Jenny noted that Nanette had passport photos in her purse because she was about to go on a cruise, which meant she had to have some money. Eric said she had the photos because she was part of a travel agency, and it made him nuts when things like this were misconstrued. (Police found no affiliation between Nanette and a travel agency.)
From there, the conversation turned nasty. “You know, she has things that can hurt you guys,” Eric said. “You have things that can hurt her.”
Jenny told Eric that Nanette had been siphoning their money, trying to operate under their corporate names, and was ruining their credit. “That's just pure criminal. That's not right,” she said. “She just doesn't give the straight story on anything.”
But nothing seemed to get through to Eric, who was on a mission to get Nanette out of jail, where she didn't belong because of “this bull-dinky material stuff.”
“Well, I don't call a half-a-million dollars ‘bull-dinky,' especially when it's not your money,” Jenny said.

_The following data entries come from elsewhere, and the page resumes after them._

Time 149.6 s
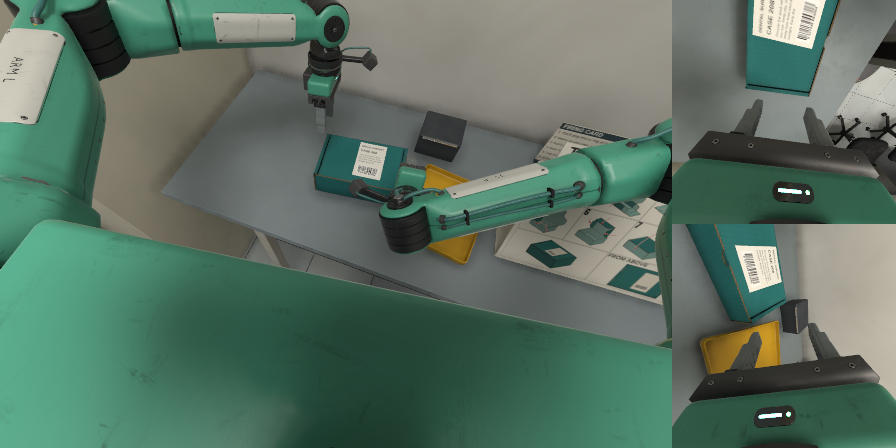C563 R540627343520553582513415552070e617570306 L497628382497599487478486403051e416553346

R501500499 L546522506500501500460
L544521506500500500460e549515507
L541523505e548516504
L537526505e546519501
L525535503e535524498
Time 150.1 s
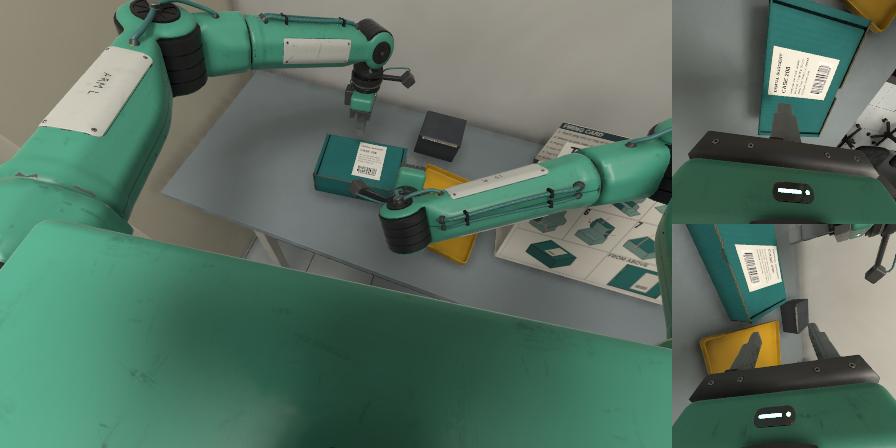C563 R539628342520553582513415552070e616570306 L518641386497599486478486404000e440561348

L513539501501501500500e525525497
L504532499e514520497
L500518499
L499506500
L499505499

Insisting that no one had been hurt by these activities, he overlooked the simple and very relevant fact that he was arguing with a murder victim's daughter. “No one is suffering,” he said. “No one has been beaten up. I think people that rape people should go to jail forever because they hurt someone.... I'm going to try to get her out of jail because no one . . . belongs in there.”
“I just hope that she's not leading you down the wrong path,” Jenny said.
“Forget all the relationships, I'm still her friend,” he said, “until she proves totally otherwise that she did something to hurt me deliberately.”
Jenny thought it was odd and surprising that Eric had called her on behalf of a woman charged with stealing money from Jenny's family, and that he was now demanding even more from them. Especially after he and Nanette had been named as suspects in Bill McLaughlin's murder.
 
 
While Nanette was in custody, Eric tried everything he could to get her out of jail, including asking his parents to put up their house as collateral for Nanette's bail bond.
Nanette apparently wasn't handling her incarceration very well, but with her assets frozen, she had nothing to leverage to make bail, and no one to pay it for her.
When Jenny and Kim got wind that Eric had asked his parents to help, they approached Sandy Baumgardner to give his mother a call. If they tried to do it themselves, they figured Ronnie Naposki would hang up as soon as they uttered the name “McLaughlin.” In their minds, the longer Nanette was in custody, the more likely she was to crack.
Sandy was scared to call, but she agreed, knowing she needed to be gentle or Ronnie would shut down.
Ronnie seemed surprised to hear from Sandy, but she didn't hang up.
“I'm a concerned person who is close to this family, and I heard you might be putting up your house as collateral for bail for Nanette,” Sandy said. “I don't think you know who Nanette really is. She was engaged to Bill McLaughlin, and she may have portrayed herself as something else.”
“I thought she was a successful businesswoman,” Ronnie said.
“I've never known her to work,” Sandy said.
“She came over for Thanksgiving and she gave everybody in New York the impression that she was a successful businesswoman,” Ronnie countered, apparently trying to reconcile what she'd seen with what she was now hearing.
Careful not to bash Eric, Sandy said, “I just hate to see good people get sucked into her schemes. She's not what she says she is, and I don't want to see you guys get burned.”
“I don't know what to believe any more,” Ronnie said, sounding exasperated. “I'm hearing all these different things.”